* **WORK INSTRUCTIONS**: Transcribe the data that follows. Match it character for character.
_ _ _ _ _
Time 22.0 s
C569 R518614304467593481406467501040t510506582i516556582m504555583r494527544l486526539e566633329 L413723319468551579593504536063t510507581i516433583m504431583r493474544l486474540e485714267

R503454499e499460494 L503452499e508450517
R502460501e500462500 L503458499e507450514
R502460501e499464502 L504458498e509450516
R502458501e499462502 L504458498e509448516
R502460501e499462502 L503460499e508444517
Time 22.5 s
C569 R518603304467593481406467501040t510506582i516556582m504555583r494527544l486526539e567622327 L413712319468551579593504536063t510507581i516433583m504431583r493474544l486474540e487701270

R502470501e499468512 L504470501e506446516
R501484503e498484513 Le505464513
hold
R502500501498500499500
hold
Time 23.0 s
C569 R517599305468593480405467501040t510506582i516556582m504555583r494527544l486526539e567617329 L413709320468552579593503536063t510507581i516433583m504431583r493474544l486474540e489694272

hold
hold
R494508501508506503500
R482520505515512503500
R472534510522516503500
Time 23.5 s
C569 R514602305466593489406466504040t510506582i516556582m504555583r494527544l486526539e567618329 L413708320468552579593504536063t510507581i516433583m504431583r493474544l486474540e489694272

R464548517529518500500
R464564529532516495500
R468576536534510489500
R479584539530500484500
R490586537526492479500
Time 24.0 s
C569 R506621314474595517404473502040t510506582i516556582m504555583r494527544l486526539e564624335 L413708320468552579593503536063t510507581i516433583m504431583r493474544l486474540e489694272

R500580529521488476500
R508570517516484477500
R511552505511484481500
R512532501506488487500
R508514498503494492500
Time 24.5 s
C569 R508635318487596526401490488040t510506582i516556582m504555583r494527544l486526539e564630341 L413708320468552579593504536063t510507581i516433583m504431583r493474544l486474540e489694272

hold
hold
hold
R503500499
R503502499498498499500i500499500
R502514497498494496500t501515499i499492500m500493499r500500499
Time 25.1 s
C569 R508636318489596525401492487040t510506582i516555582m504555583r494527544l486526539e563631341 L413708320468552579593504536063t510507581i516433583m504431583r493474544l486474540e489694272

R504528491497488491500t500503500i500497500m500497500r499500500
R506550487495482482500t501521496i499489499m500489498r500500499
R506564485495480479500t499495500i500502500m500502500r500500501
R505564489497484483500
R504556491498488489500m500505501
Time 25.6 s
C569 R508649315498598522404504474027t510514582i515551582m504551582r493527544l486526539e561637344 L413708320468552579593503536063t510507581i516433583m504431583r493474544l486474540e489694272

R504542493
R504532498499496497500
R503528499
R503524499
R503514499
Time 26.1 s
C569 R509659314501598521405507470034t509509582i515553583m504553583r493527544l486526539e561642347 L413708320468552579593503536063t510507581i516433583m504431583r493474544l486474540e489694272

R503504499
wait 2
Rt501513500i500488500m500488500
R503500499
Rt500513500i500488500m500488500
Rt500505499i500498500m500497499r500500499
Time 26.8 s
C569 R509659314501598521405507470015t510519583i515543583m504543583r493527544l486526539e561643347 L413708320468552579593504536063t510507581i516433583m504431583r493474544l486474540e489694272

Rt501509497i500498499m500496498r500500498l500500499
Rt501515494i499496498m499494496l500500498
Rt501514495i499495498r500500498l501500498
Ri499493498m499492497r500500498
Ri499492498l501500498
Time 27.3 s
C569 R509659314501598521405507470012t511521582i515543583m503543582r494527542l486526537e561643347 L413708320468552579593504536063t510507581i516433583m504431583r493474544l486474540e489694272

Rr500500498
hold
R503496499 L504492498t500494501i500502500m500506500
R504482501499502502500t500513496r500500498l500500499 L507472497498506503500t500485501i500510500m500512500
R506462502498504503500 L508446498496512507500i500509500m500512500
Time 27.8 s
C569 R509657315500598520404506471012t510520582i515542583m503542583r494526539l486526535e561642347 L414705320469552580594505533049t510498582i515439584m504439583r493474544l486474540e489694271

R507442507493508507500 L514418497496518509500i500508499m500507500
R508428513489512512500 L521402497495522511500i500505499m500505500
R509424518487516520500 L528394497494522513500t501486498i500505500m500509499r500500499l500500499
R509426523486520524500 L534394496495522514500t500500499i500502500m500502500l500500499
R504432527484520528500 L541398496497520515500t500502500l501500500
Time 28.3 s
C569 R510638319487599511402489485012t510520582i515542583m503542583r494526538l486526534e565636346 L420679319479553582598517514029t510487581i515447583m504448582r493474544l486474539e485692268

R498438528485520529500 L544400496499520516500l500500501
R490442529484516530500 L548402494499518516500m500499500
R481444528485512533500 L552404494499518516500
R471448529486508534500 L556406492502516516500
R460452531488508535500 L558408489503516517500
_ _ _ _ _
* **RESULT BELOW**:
Time 22.0 s
C569 R518614304467593481406467501040t510506582i516556582m504555583r494527544l486526539e566633329 L413723319468551579593504536063t510507581i516433583m504431583r493474544l486474540e485714267

R503454499e499460494 L503452499e508450517
R502460501e500462500 L503458499e507450514
R502460501e499464502 L504458498e509450516
R502458501e499462502 L504458498e509448516
R502460501e499462502 L503460499e508444517
Time 22.5 s
C569 R518603304467593481406467501040t510506582i516556582m504555583r494527544l486526539e567622327 L413712319468551579593504536063t510507581i516433583m504431583r493474544l486474540e487701270

R502470501e499468512 L504470501e506446516
R501484503e498484513 Le505464513
hold
R502500501498500499500
hold
Time 23.0 s
C569 R517599305468593480405467501040t510506582i516556582m504555583r494527544l486526539e567617329 L413709320468552579593503536063t510507581i516433583m504431583r493474544l486474540e489694272

hold
hold
R494508501508506503500
R482520505515512503500
R472534510522516503500
Time 23.5 s
C569 R514602305466593489406466504040t510506582i516556582m504555583r494527544l486526539e567618329 L413708320468552579593504536063t510507581i516433583m504431583r493474544l486474540e489694272

R464548517529518500500
R464564529532516495500
R468576536534510489500
R479584539530500484500
R490586537526492479500
Time 24.0 s
C569 R506621314474595517404473502040t510506582i516556582m504555583r494527544l486526539e564624335 L413708320468552579593503536063t510507581i516433583m504431583r493474544l486474540e489694272

R500580529521488476500
R508570517516484477500
R511552505511484481500
R512532501506488487500
R508514498503494492500
Time 24.5 s
C569 R508635318487596526401490488040t510506582i516556582m504555583r494527544l486526539e564630341 L413708320468552579593504536063t510507581i516433583m504431583r493474544l486474540e489694272

hold
hold
hold
R503500499
R503502499498498499500i500499500
R502514497498494496500t501515499i499492500m500493499r500500499
Time 25.1 s
C569 R508636318489596525401492487040t510506582i516555582m504555583r494527544l486526539e563631341 L413708320468552579593504536063t510507581i516433583m504431583r493474544l486474540e489694272

R504528491497488491500t500503500i500497500m500497500r499500500
R506550487495482482500t501521496i499489499m500489498r500500499
R506564485495480479500t499495500i500502500m500502500r500500501
R505564489497484483500
R504556491498488489500m500505501
Time 25.6 s
C569 R508649315498598522404504474027t510514582i515551582m504551582r493527544l486526539e561637344 L413708320468552579593503536063t510507581i516433583m504431583r493474544l486474540e489694272

R504542493
R504532498499496497500
R503528499
R503524499
R503514499
Time 26.1 s
C569 R509659314501598521405507470034t509509582i515553583m504553583r493527544l486526539e561642347 L413708320468552579593503536063t510507581i516433583m504431583r493474544l486474540e489694272

R503504499
wait 2
Rt501513500i500488500m500488500
R503500499
Rt500513500i500488500m500488500
Rt500505499i500498500m500497499r500500499
Time 26.8 s
C569 R509659314501598521405507470015t510519583i515543583m504543583r493527544l486526539e561643347 L413708320468552579593504536063t510507581i516433583m504431583r493474544l486474540e489694272

Rt501509497i500498499m500496498r500500498l500500499
Rt501515494i499496498m499494496l500500498
Rt501514495i499495498r500500498l501500498
Ri499493498m499492497r500500498
Ri499492498l501500498
Time 27.3 s
C569 R509659314501598521405507470012t511521582i515543583m503543582r494527542l486526537e561643347 L413708320468552579593504536063t510507581i516433583m504431583r493474544l486474540e489694272

Rr500500498
hold
R503496499 L504492498t500494501i500502500m500506500
R504482501499502502500t500513496r500500498l500500499 L507472497498506503500t500485501i500510500m500512500
R506462502498504503500 L508446498496512507500i500509500m500512500
Time 27.8 s
C569 R509657315500598520404506471012t510520582i515542583m503542583r494526539l486526535e561642347 L414705320469552580594505533049t510498582i515439584m504439583r493474544l486474540e489694271

R507442507493508507500 L514418497496518509500i500508499m500507500
R508428513489512512500 L521402497495522511500i500505499m500505500
R509424518487516520500 L528394497494522513500t501486498i500505500m500509499r500500499l500500499
R509426523486520524500 L534394496495522514500t500500499i500502500m500502500l500500499
R504432527484520528500 L541398496497520515500t500502500l501500500
Time 28.3 s
C569 R510638319487599511402489485012t510520582i515542583m503542583r494526538l486526534e565636346 L420679319479553582598517514029t510487581i515447583m504448582r493474544l486474539e485692268

R498438528485520529500 L544400496499520516500l500500501
R490442529484516530500 L548402494499518516500m500499500
R481444528485512533500 L552404494499518516500
R471448529486508534500 L556406492502516516500
R460452531488508535500 L558408489503516517500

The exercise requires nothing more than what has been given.